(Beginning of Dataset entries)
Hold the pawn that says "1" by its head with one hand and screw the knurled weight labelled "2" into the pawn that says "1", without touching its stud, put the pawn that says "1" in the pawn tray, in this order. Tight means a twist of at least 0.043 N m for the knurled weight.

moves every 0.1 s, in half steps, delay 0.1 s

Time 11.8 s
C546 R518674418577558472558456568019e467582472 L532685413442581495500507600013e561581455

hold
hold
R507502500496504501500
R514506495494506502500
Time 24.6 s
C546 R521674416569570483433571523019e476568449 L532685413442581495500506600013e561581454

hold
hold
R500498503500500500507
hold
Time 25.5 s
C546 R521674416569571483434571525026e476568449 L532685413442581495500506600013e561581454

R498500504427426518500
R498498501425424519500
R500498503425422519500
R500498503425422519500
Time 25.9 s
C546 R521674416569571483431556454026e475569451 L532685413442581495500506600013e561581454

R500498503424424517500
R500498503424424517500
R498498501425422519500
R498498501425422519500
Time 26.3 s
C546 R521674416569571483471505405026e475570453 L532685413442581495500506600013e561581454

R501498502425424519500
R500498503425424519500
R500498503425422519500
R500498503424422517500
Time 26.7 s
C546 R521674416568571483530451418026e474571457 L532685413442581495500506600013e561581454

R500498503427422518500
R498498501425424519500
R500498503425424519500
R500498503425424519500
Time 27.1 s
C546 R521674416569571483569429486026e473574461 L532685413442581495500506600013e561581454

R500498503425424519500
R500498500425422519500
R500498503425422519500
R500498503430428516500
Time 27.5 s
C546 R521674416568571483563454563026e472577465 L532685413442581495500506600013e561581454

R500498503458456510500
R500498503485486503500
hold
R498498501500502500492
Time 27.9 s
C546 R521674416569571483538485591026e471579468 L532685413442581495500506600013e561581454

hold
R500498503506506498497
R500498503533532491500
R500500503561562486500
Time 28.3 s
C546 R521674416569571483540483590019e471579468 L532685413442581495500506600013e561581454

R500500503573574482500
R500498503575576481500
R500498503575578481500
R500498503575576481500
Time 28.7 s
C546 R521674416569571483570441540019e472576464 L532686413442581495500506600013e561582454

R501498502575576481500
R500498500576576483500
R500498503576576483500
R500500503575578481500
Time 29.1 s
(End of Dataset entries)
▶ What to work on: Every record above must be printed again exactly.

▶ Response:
Hold the pawn that says "1" by its head with one hand and screw the knurled weight labelled "2" into the pawn that says "1", without touching its stud, put the pawn that says "1" in the pawn tray, in this order. Tight means a twist of at least 0.043 N m for the knurled weight.

moves every 0.1 s, in half steps, delay 0.1 s

Time 11.8 s
C546 R518674418577558472558456568019e467582472 L532685413442581495500507600013e561581455

hold
hold
R507502500496504501500
R514506495494506502500
Time 24.6 s
C546 R521674416569570483433571523019e476568449 L532685413442581495500506600013e561581454

hold
hold
R500498503500500500507
hold
Time 25.5 s
C546 R521674416569571483434571525026e476568449 L532685413442581495500506600013e561581454

R498500504427426518500
R498498501425424519500
R500498503425422519500
R500498503425422519500
Time 25.9 s
C546 R521674416569571483431556454026e475569451 L532685413442581495500506600013e561581454

R500498503424424517500
R500498503424424517500
R498498501425422519500
R498498501425422519500
Time 26.3 s
C546 R521674416569571483471505405026e475570453 L532685413442581495500506600013e561581454

R501498502425424519500
R500498503425424519500
R500498503425422519500
R500498503424422517500
Time 26.7 s
C546 R521674416568571483530451418026e474571457 L532685413442581495500506600013e561581454

R500498503427422518500
R498498501425424519500
R500498503425424519500
R500498503425424519500
Time 27.1 s
C546 R521674416569571483569429486026e473574461 L532685413442581495500506600013e561581454

R500498503425424519500
R500498500425422519500
R500498503425422519500
R500498503430428516500
Time 27.5 s
C546 R521674416568571483563454563026e472577465 L532685413442581495500506600013e561581454

R500498503458456510500
R500498503485486503500
hold
R498498501500502500492
Time 27.9 s
C546 R521674416569571483538485591026e471579468 L532685413442581495500506600013e561581454

hold
R500498503506506498497
R500498503533532491500
R500500503561562486500
Time 28.3 s
C546 R521674416569571483540483590019e471579468 L532685413442581495500506600013e561581454

R500500503573574482500
R500498503575576481500
R500498503575578481500
R500498503575576481500
Time 28.7 s
C546 R521674416569571483570441540019e472576464 L532686413442581495500506600013e561582454

R501498502575576481500
R500498500576576483500
R500498503576576483500
R500500503575578481500
Time 29.1 s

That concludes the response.